Best practices for end-to-end monitoring of Kafka

It can be difficult to understand what is happening in your Kafka cluster and to successfully root cause/troubleshoot problems. In order to help you do this, Unravel provides insights and visibility throughout all levels of your cluster. This includes the ability to drill down into apps acting as consumers processing data streams. Unravel's Kafka monitoring and insights are built-in; no configuration is required once you have connected Unravel to your Kafka cluster.,

In the following examples are some of the best practices for using Unravel to monitor your Kafka environments. It is assumed you have basic knowledge of Kafka concepts and architecture.

Your starting point in Unravel is Operations > Usage Details > Kafka. It displays the overall health of the cluster and provides immediate access to your cluster's brokers and topics.

Unravel provides six cluster-wide KPIs to give you an immediate view of the Kafka cluster's overall health and IO. The first three KPIs provide information on your clusters' partitions and controllers. They are color-coded so you can quickly ascertain their health.

Green = Healthy
Red = Unhealthy, alert for metrics and investigation required

The next three KPIs are data IO metrics and are always blue. Beneath the KPIs are three tabs, Metrics, Broker, and Topic. The Metrics and Broker tabs have the same graphs but contain different data, cluster-wide, and broker specific data respectively.

These KPIs and the data graphs help you root cause existing problems or identify potential issues. Immediate access to your cluster's brokers and topics allow you to quickly drill down and locate the problematic areas. Below we examine a few scenarios.

Under replicated partitions

A healthy cluster has no under replicated partitions. If this KPI is greater than zero, your replication isn't occurring as fast as configured.
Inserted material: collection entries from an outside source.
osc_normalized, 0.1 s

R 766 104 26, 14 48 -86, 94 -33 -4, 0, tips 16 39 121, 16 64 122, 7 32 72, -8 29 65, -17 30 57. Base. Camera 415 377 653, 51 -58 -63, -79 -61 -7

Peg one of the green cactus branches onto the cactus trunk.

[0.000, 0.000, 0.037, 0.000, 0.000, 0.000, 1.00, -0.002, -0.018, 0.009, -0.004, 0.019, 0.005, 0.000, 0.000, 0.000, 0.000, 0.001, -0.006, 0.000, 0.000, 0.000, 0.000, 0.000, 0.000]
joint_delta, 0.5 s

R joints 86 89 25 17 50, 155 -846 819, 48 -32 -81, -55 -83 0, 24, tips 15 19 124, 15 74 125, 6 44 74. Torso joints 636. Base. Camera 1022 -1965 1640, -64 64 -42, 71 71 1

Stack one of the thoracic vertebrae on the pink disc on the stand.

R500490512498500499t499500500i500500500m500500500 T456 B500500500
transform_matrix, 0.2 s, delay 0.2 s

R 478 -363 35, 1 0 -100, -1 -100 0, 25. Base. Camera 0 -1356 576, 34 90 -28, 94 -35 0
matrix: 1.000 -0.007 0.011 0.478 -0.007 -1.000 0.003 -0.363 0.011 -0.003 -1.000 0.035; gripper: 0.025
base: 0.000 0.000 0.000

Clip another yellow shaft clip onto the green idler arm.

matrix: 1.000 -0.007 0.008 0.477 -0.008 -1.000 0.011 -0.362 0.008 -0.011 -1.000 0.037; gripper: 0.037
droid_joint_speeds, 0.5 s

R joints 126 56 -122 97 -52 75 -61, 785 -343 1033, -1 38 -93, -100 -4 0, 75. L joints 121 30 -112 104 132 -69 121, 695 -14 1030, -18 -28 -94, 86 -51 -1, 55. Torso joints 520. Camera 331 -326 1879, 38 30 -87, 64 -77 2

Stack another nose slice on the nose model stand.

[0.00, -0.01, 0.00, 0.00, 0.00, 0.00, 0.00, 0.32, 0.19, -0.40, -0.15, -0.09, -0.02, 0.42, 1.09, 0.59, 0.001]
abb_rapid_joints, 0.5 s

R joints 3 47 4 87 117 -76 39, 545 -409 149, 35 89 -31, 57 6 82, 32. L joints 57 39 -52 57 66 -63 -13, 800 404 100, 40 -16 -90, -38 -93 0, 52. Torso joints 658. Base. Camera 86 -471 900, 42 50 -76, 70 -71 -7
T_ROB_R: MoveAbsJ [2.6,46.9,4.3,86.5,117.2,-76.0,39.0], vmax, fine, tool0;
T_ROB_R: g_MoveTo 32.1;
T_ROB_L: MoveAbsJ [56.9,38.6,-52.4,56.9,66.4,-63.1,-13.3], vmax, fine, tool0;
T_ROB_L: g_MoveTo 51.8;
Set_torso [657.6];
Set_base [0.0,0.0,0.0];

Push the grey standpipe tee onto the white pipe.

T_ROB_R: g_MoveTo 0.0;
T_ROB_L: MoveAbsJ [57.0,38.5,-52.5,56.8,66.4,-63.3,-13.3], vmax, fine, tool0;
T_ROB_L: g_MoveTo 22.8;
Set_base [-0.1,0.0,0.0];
This under replication:

Adds latency as consumers don't receive their needed data until messages are replicated.
Suggests you are more vulnerable to data loss if you have a master failure.

If you have under replicated partitions, it typically points to a problem with one or more brokers. You should root cause the problem immediately to avoid any data loss.

First, you need to understand how often the under replication is occurring. Scroll down in the Metrics tab to locate the Under Replicated Partitions graph to see the under replication over time across the cluster.

When you see current or consistent under replication drill down into the brokers. Click the Broker tab for the list of brokers and their KPIs. Brokers having problems will have 1 or greater listed in Under Replicated Partitions column. Click each broker with under replicated partitions and scroll down to its Under Replicated Partitions graph.

Once you have identified the problem brokers, examine each of their logs to determine the root cause.

Log flush latency

Log flush latency is important; it is also related to under replicated partitions.

The longer it takes to flush the log to disk, the more the pipeline backs up, and the worse the latency and throughput. When latency goes up, even as small an increment as 10ms, end-to-end latency balloons which can lead to under replicated partitions

The Log Flush Latency, 99th Percentile graph lets you keep track of the cluster's latency. At any given point in time, 99% of the log latency is less than this value. Scroll down in the Metrics tab to see the cluster's log latency graph. If the latency is fluctuating dramatically or is consistently high, you need to identify the broker that is contributing to it.

Click the Broker tab so you can examine individual brokers. Unlike under replicated partitions, the broker table doesn't include a log flush latency KPI. You must examine each broker individually. Click each broker and then scroll down to its Log Flush Latency, 99th Percentile graph.

Problematic brokers have latency graphs with dramatic fluctuations or consistently high latency. After identifying these brokers, examine their logs to gain insight into the problem. If your cluster can keep up with the amount of data coming in, consider adding more brokers. Another possibility is that the node is "bad", e.g., the hard drive is going bad; if that is the case you should swap the node out for a healthy one. Regularly monitoring this graph can help you see trends which could lead to problems.

Offline partitions

This KPI is the total number of offline topic partitions. A healthy cluster doesn't have any offline partitions. Offline partitions can occur if:

The brokers with replicas are down.
Unclean leader election is disabled and the replicas aren't in sync. In this case, none can be elected leader. (This may be desirable to ensure no messages are lost.)

When you have offline partitions you should immediately root cause the problem. Scroll down in the Metrics tab to locate the # Offline Partition Count graph and examine the offline partition number over time.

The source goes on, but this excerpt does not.